Skip List vs. Binary Search Tree

Claudiu picture Claudiu · Nov 2, 2008 · Viewed 66.4k times · Source

I recently came across the data structure known as a skip list. It seems to have very similar behavior to a binary search tree.

Why would you ever want to use a skip list over a binary search tree?

Answer

deft_code picture deft_code · Nov 4, 2008

Skip lists are more amenable to concurrent access/modification. Herb Sutter wrote an article about data structure in concurrent environments. It has more indepth information.

The most frequently used implementation of a binary search tree is a red-black tree. The concurrent problems come in when the tree is modified it often needs to rebalance. The rebalance operation can affect large portions of the tree, which would require a mutex lock on many of the tree nodes. Inserting a node into a skip list is far more localized, only nodes directly linked to the affected node need to be locked.

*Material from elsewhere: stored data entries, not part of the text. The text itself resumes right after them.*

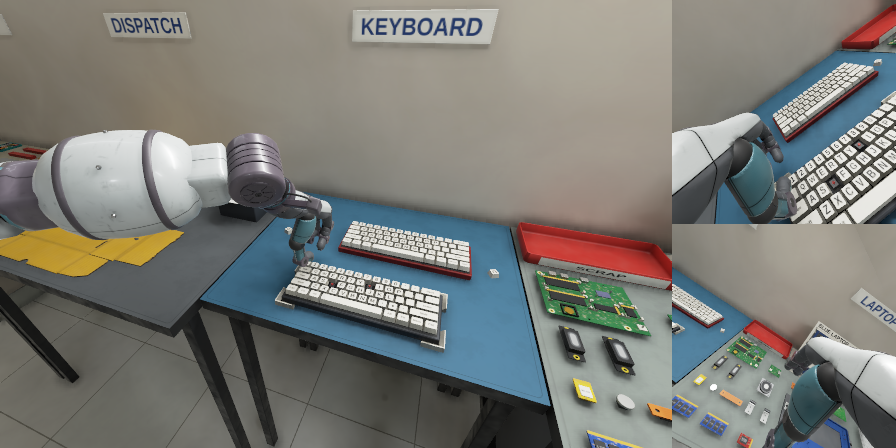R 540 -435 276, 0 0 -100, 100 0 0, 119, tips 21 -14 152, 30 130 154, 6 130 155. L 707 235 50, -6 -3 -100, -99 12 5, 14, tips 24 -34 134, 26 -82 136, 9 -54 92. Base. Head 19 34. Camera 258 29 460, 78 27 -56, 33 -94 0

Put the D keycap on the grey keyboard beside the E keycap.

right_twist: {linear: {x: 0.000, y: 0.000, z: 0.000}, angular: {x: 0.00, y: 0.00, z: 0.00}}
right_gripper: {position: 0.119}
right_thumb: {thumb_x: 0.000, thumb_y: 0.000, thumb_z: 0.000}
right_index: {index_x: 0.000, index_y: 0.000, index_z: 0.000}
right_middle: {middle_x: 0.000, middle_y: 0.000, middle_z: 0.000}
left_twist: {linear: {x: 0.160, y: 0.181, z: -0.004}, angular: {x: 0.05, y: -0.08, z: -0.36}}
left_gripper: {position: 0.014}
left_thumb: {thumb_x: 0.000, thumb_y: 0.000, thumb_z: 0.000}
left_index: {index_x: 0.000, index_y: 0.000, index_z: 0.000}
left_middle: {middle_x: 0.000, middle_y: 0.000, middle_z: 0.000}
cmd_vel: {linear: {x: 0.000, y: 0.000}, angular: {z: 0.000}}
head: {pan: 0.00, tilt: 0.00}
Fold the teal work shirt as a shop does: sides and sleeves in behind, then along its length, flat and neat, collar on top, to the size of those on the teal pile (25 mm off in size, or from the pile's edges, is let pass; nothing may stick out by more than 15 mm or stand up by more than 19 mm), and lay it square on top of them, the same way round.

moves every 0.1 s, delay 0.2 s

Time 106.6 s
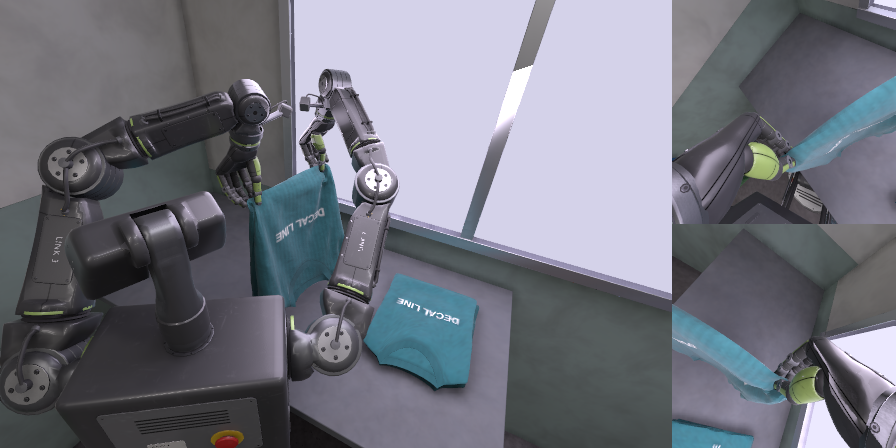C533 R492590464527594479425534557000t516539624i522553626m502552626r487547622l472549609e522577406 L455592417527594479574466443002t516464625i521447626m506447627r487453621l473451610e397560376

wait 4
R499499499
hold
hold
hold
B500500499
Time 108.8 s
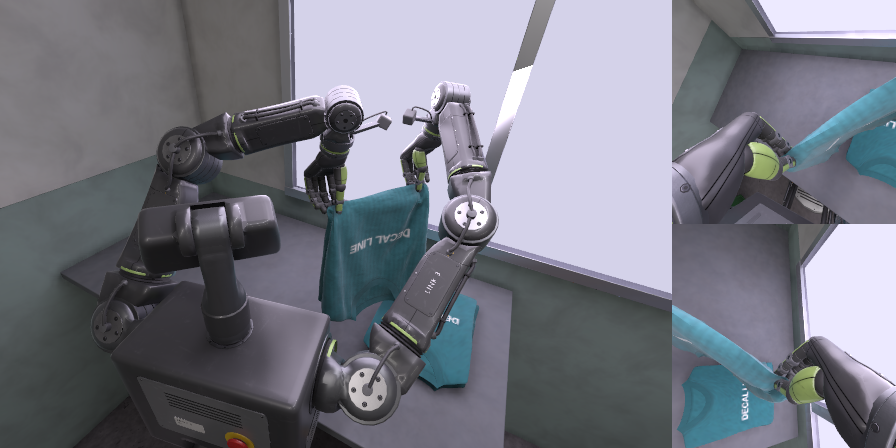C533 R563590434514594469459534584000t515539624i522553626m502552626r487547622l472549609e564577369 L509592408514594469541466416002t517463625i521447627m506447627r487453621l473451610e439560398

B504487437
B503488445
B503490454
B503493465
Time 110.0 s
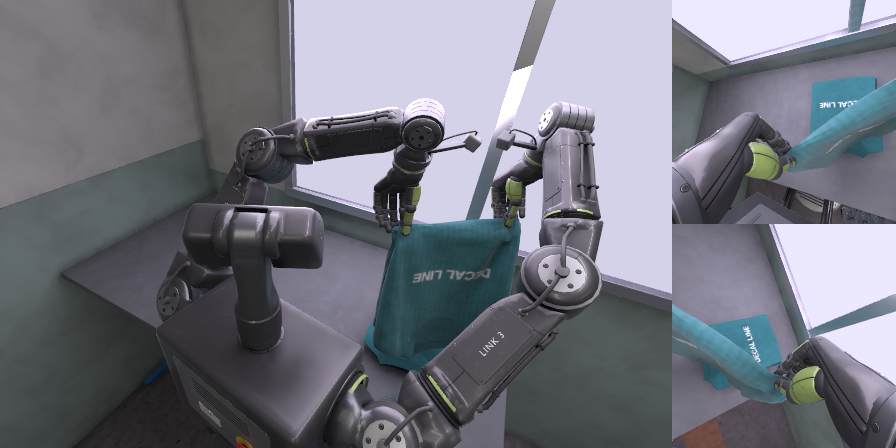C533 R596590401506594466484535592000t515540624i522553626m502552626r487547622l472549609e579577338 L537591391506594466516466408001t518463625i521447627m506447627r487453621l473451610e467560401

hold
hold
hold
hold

Update from Jon Harrops comments

I read Fraser and Harris's latest paper Concurrent programming without locks. Really good stuff if you're interested in lock-free data structures. The paper focuses on Transactional Memory and a theoretical operation multiword-compare-and-swap MCAS. Both of these are simulated in software as no hardware supports them yet. I'm fairly impressed that they were able to build MCAS in software at all.

I didn't find the transactional memory stuff particularly compelling as it requires a garbage collector. Also software transactional memory is plagued with performance issues. However, I'd be very excited if hardware transactional memory ever becomes common. In the end it's still research and won't be of use for production code for another decade or so.

In section 8.2 they compare the performance of several concurrent tree implementations. I'll summarize their findings. It's worth it to download the pdf as it has some very informative graphs on pages 50, 53, and 54.

  • Locking skip lists are insanely fast. They scale incredibly well with the number of concurrent accesses. This is what makes skip lists special, other lock based data structures tend to croak under pressure.
  • Lock-free skip lists are consistently faster than locking skip lists but only barely.
  • transactional skip lists are consistently 2-3 times slower than the locking and non-locking versions.
  • locking red-black trees croak under concurrent access. Their performance degrades linearly with each new concurrent user. Of the two known locking red-black tree implementations, one essentially has a global lock during tree rebalancing. The other uses fancy (and complicated) lock escalation but still doesn't significantly out perform the global lock version.
  • lock-free red-black trees don't exist (no longer true, see Update).
  • transactional red-black trees are comparable with transactional skip-lists. That was very surprising and very promising. Transactional memory, though slower if far easier to write. It can be as easy as quick search and replace on the non-concurrent version.

Update
Here is paper about lock-free trees: Lock-Free Red-Black Trees Using CAS.
I haven't looked into it deeply, but on the surface it seems solid.